Palanques is a small town and municipality located at the northern end of the Ports comarca, province of Castelló, part of the autonomous community of Valencia, Spain. According to the 2009 census, it has a total population of 35 inhabitants. It is located near Morella.

The town's main church is dedicated to the Assumption of Mary and the Ermita de la Verge dels Dolors is a small church dedicated to Our Lady of Sorrows that lies within the town's municipal limit.

==History==
Palanques was a Muslim town until nearby Morella was conquered by James I of Aragon in the 13th century. There are remains of an ancient tower in the town's main square.

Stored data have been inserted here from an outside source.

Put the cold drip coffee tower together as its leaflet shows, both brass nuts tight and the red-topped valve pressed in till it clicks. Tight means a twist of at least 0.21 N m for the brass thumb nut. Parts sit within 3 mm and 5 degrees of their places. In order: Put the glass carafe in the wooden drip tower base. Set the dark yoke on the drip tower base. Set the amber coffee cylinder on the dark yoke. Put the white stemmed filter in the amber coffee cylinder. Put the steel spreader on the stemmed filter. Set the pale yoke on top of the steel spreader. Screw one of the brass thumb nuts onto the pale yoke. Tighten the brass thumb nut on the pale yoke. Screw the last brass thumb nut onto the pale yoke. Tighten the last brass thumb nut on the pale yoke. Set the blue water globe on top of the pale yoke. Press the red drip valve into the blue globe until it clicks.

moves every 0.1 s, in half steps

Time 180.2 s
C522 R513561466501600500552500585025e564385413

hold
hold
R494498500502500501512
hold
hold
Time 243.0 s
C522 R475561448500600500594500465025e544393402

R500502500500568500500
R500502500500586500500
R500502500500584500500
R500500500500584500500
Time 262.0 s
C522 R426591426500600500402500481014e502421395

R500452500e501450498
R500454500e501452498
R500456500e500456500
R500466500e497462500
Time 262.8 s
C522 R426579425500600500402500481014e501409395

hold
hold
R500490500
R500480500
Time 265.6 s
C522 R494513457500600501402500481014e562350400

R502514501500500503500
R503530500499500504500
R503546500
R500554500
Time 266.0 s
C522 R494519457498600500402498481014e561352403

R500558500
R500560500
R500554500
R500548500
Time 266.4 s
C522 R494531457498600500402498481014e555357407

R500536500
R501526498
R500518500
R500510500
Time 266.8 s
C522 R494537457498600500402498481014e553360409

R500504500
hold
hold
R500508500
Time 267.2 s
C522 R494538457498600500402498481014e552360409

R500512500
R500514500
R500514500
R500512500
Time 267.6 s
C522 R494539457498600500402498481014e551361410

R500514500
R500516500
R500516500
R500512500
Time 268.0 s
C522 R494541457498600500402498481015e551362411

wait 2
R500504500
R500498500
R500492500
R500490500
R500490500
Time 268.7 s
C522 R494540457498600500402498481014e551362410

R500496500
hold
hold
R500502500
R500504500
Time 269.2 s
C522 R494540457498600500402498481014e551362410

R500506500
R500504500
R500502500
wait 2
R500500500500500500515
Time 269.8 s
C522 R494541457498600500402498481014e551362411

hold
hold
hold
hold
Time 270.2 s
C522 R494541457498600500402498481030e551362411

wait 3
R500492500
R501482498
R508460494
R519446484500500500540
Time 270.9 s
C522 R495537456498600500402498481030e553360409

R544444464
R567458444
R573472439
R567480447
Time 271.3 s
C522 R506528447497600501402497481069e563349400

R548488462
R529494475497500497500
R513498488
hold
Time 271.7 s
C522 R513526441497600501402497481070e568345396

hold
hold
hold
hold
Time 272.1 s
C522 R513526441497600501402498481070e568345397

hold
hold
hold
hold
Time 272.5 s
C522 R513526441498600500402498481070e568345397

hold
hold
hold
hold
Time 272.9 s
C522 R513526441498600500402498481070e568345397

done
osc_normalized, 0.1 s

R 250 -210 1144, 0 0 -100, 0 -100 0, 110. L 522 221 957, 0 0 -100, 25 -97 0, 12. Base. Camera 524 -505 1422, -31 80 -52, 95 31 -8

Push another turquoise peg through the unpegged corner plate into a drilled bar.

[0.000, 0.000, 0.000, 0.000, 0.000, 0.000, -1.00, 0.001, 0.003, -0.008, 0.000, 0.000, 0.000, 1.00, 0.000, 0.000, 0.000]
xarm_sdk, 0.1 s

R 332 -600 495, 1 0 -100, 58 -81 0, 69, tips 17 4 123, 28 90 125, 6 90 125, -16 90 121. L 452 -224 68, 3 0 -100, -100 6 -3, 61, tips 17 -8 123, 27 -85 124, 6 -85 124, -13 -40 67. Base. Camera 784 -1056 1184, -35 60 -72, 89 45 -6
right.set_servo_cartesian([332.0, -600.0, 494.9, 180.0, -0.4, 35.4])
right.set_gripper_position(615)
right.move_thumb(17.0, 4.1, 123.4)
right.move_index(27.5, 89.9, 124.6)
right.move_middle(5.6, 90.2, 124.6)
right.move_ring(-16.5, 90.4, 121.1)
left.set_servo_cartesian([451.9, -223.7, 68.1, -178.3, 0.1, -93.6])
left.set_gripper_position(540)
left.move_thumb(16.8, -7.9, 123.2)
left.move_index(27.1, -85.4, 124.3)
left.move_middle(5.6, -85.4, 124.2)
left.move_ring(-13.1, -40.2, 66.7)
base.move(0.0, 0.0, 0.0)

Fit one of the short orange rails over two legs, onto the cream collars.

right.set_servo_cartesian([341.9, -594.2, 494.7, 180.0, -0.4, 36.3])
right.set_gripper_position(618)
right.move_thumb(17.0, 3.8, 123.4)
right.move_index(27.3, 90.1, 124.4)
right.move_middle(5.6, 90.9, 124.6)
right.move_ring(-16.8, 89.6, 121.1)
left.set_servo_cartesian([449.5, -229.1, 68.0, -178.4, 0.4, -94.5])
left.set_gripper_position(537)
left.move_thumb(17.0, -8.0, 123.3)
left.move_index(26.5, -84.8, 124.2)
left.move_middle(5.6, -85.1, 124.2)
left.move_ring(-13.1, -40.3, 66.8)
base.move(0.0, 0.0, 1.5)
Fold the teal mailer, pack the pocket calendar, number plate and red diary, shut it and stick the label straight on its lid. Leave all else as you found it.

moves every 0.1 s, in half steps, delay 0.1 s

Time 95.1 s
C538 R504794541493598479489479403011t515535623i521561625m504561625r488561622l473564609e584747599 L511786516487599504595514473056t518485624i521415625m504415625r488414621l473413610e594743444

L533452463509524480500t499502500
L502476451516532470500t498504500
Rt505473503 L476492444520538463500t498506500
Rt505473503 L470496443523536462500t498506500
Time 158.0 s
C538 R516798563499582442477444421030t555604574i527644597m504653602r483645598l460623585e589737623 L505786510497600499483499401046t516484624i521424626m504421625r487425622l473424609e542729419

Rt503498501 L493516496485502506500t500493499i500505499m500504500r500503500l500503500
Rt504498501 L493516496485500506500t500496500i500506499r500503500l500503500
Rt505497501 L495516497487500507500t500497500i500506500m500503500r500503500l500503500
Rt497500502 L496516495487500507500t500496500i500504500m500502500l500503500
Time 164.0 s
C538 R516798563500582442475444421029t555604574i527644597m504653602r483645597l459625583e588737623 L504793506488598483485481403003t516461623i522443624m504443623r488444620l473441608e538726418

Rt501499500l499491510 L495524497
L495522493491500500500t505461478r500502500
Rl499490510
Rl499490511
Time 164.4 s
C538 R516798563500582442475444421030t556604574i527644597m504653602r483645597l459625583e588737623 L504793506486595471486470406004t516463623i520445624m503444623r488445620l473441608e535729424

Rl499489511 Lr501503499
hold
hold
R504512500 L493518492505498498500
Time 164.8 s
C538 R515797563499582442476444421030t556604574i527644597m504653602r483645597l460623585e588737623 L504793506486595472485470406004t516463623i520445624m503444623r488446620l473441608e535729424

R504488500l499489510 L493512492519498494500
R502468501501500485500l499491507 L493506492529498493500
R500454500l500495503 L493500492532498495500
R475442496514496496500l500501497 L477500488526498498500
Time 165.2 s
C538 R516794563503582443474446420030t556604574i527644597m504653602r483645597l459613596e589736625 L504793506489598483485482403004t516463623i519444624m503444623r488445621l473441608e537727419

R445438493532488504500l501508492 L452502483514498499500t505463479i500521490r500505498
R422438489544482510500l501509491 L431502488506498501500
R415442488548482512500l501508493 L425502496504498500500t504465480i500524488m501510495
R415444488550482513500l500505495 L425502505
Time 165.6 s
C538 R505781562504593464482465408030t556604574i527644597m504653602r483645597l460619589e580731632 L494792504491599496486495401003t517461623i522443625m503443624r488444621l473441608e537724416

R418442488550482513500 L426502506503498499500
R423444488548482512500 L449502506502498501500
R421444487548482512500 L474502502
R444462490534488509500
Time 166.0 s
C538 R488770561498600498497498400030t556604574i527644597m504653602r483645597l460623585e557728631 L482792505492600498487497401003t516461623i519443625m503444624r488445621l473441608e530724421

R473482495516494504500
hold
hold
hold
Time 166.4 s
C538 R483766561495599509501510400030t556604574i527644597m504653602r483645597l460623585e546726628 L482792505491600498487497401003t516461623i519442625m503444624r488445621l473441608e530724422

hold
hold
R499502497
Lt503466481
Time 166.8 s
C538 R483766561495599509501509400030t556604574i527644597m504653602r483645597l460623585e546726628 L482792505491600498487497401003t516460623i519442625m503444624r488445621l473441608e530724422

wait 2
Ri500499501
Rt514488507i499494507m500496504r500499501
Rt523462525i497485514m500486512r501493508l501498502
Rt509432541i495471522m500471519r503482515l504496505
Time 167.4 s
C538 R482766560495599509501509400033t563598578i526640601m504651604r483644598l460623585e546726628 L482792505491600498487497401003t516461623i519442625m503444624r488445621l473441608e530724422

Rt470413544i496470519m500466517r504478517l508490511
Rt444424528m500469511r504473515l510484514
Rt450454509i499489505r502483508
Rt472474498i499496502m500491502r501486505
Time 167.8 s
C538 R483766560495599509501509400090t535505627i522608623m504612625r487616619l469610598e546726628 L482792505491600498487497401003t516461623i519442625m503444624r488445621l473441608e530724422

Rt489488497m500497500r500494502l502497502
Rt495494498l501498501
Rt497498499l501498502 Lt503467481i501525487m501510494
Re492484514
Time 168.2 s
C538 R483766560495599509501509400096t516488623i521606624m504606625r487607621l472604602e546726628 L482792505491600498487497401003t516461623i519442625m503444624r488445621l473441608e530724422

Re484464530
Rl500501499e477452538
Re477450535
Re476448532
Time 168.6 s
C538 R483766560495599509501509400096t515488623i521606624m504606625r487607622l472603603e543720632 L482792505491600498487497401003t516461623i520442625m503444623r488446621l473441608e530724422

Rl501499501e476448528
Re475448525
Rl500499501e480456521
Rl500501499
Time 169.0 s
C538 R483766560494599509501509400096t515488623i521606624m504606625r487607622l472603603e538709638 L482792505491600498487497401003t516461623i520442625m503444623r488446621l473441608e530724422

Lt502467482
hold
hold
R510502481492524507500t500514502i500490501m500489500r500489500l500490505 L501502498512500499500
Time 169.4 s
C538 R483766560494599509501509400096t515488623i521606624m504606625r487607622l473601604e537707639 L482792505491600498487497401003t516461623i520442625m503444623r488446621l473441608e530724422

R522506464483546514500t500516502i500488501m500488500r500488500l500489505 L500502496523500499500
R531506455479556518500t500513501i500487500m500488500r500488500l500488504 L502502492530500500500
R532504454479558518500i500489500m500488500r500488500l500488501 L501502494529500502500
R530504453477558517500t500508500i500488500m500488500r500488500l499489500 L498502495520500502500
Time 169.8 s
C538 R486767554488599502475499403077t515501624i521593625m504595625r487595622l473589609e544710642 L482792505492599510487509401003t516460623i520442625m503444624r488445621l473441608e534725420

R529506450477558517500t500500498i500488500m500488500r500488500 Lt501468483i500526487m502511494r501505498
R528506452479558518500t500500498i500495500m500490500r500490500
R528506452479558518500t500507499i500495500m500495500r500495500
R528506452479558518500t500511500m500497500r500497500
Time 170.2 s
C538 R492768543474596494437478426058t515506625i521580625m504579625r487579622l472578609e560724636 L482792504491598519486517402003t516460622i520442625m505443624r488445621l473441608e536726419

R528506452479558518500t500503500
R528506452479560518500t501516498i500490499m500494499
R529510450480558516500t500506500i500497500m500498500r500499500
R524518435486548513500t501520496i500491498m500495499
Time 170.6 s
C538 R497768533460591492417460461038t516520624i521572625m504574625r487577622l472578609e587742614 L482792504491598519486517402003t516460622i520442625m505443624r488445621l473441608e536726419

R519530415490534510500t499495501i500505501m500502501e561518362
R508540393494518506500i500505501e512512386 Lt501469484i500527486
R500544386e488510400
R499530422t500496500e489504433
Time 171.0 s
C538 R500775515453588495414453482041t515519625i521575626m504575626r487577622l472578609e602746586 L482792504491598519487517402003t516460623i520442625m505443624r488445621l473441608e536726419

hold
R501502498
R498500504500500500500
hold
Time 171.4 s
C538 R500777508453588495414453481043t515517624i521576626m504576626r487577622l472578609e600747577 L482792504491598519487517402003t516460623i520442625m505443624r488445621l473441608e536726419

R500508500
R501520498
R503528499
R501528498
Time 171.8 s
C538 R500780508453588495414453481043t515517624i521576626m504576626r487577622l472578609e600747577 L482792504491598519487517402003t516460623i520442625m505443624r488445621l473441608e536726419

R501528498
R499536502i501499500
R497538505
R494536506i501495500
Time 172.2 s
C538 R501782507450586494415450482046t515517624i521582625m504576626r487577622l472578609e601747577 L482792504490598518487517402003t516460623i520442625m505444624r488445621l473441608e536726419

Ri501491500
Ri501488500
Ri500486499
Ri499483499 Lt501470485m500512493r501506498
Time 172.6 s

The town has lost much population in the last 100 years; it had 249 inhabitants in 1900 and 1,133 in 1950. After the abandonment of traditional agricultural practices, like dryland farming and sheep and goat rearing, by the local youth and General Franco's Plan de Estabilización in 1959 the population has declined progressively as people emigrated towards the industrial areas of Barcelona and coastal Castelló Province in search of jobs.

By 2000 Palanques had only a residual population of 21 inhabitants. Nowadays some of the houses of the town are in ruins and others have been converted into summer houses. Palanques revives during the summer season when many former residents return to the town to spend the holidays, for its climate is continental with mild temperatures on summer nights.